Hi Dave,


I have done a thing similar to this using a combination of MS Word and MS 
Excel. It's a little wonky, but it saves needing to figure out any heavy coding 
or new software. The way I did this is sentence by sentence, rather than line 
by line, but you could probably figure out a way to make this actually line by 
line if you needed to.



Here are the steps I used:

  1.  Copy and paste manuscript 1 into a new document in MS Word. I used "Keep 
Text Only" as the paste setting, since I didn't need to compare formatting.
  2.  In MS Word, I used Find and Replace to double each paragraph break, then 
turn each sentence into a separate paragraph. To double the paragraph breaks:

Find: ^p

Replace: ^p^p

Replace all

(I did this part so that I would be able to see where new paragraph actually 
start in the Excel comparison)

To turn each sentence into a separate paragraph:

Find: . (including the space after the period)

Replace: . ^p

Replace all

If your manuscript has any tabs in it, you will also want to get rid of them at 
this point, since they will mess up the Excel steps. To do this:

Find: ^t

Replace: (leave completely blank)

Replace all

If your manuscript has any tables in it, you will also want to remove them from 
this version, since they will mess up the Excel steps.

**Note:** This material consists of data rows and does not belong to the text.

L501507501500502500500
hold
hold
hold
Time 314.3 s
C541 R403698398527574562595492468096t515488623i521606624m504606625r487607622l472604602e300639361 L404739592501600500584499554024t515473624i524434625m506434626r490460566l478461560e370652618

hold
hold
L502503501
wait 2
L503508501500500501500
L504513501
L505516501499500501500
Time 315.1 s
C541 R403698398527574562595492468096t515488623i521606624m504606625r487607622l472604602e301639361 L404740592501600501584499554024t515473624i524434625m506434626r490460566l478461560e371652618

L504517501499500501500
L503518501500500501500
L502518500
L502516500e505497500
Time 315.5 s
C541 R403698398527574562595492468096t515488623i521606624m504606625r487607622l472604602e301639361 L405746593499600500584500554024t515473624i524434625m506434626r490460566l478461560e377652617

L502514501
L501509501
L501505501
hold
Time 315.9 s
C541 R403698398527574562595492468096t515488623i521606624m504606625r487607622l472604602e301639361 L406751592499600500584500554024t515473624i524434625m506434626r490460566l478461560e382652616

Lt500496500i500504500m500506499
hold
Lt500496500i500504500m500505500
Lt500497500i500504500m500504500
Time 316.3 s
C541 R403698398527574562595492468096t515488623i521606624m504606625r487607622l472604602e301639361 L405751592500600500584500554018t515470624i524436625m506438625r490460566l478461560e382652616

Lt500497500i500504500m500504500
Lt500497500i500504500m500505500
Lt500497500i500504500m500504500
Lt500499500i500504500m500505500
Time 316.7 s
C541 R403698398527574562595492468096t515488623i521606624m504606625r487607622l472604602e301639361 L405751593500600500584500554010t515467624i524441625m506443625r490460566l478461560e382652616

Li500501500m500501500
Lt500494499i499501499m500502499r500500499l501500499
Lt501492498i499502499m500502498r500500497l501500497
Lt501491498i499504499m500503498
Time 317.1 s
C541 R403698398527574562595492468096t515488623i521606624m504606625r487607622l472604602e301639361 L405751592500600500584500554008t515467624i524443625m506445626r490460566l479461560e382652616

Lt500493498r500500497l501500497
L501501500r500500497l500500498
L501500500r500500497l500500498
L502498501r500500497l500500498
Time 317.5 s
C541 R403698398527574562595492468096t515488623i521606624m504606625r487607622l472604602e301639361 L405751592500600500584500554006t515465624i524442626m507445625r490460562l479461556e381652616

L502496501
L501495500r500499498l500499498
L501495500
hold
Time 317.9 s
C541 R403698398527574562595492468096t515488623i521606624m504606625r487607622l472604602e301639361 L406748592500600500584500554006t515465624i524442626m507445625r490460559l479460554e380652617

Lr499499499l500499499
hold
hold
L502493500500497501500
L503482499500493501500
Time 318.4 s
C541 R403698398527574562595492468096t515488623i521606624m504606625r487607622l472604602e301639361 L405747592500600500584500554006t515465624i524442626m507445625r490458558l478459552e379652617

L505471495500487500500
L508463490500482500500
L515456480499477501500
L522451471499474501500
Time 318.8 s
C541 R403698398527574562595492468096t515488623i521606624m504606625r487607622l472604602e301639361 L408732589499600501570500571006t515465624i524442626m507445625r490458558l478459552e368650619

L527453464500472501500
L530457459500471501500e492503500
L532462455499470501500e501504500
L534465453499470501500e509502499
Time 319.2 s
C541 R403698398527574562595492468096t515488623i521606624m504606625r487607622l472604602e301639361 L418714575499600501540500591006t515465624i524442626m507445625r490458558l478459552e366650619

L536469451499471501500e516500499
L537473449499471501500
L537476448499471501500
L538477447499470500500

  1.  Copy and paste the reformatted manuscript 1 into a new Excel spreadsheet 
in column A. Each new sentence will be its own separate cell in a single 
column. There will be a blank cell between each paragraph.
  2.  Repeat steps 1 and 2 with manuscript 2. Then copy and paste manuscript 2 
into the same Excel spreadsheet in column B, next to manuscript 1.
  3.  In column C, you are going to create a formula that tells you if the text 
in columns A and B are an exact match. To do this, select row 1 column C, then 
enter:

=IF(EXACT(A2, B2), "Same", "Different")

After entering this formula in row 1, click the bottom right corner of this 
cell and drag to the bottom of the two manuscript columns to make all rows 
compare the two texts. You can now see how manuscript 1 and manuscript 2 
compare sentence-by-sentence in column C.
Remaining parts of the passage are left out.